The uptick in attacks supports the conclusions of an EU Agency for Fundamental Rights study released in December, which found that the continent's Jewish communities were more concerned about anti-Semitism than they had been in years.
The poll collected opinion from 16,000 Jewish people across 12 nations, discovering a fear that anti-Semitism was being normalized and spreading. Around 30 percent of respondents had suffered anti-Semitic harassment, and 90 percent believed anti-Semitism in Europe was getting worse.
More than one-third had considered leaving their country of residence out of fear of anti-Semitism, while around the same number had avoided Jewish sites or events due to safety concerns. Eight out of 10 respondents said they would not even report minor anti-Semitic incidents as they didn't think it would change anything.
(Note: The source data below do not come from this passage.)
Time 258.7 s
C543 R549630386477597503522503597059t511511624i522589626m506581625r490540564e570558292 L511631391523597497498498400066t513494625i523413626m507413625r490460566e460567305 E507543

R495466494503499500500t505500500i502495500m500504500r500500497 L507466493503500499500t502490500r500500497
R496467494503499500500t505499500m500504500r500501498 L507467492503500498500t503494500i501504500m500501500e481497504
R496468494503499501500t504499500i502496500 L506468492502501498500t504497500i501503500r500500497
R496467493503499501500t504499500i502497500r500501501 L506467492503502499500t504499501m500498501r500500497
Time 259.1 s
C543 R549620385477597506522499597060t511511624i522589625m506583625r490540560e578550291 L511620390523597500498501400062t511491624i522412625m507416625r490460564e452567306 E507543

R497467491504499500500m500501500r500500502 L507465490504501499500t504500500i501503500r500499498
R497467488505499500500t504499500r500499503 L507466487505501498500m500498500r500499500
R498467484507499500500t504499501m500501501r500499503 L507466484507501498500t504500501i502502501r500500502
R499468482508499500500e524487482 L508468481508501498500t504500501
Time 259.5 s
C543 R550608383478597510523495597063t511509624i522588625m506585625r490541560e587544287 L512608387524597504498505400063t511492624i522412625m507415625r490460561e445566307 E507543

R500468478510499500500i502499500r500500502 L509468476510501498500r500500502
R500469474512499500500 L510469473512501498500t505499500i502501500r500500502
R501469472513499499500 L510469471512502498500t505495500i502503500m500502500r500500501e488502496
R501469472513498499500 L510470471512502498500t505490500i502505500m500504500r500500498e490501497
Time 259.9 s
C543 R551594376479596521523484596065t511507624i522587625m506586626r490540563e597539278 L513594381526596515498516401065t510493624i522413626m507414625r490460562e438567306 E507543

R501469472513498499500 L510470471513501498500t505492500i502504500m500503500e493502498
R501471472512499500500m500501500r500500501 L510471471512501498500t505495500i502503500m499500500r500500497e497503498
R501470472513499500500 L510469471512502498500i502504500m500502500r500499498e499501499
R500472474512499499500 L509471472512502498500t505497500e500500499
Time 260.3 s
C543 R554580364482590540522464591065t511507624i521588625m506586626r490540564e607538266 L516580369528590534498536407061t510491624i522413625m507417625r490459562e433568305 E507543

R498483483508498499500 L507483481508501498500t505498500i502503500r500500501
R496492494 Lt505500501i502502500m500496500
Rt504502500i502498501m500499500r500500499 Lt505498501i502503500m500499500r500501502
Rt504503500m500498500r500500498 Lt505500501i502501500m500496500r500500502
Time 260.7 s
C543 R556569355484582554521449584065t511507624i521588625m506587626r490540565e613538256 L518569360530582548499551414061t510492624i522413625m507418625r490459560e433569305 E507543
But non-Jewish communities appear to be taking anti-Semitism less seriously than in the past, and many are entirely unaware that Jewish compatriots feel increasingly under threat. A Eurobarometer poll produced by the EU Commission in January found that only 36 percent of non-Jewish respondents across all 28 EU nations felt anti-Semitism was on the rise.
The study also found that non-Jewish citizens of countries with the largest Jewish communities were most concerned about anti-Semitism, with Sweden and France as particular standouts.
Another survey conducted by CNN indicated that a significant number of non-Jews still exhibited anti-Semitic prejudices and bought into historic conspiracy theories.
For example, more than 20 percent of 7,000 Europeans surveyed in Austria, France, Germany, the U.K., Hungary, Poland and Sweden still believed Jewish people had too much influence over finance and politics. Almost a quarter said Jews were too involved in conflicts and wars across the world.
Thirty two percent believed Jewish people had exploited the Holocaust—in which around 6 million Jews were murdered by the Axis powers in World War II—to "advance their position." Another 34 percent said they knew little or nothing about the Holocaust.
A combination of factors has likely caused the uptick in anti-Jewish prejudice. These include the worsening conflict in the Middle East that has led to increased anti-Israeli and anti-American sentiment—particularly among European Muslims—while the rise of right-wing populist parties across the continent has seemingly encouraged those with extreme views to be more openly intolerant, The Guardian reported.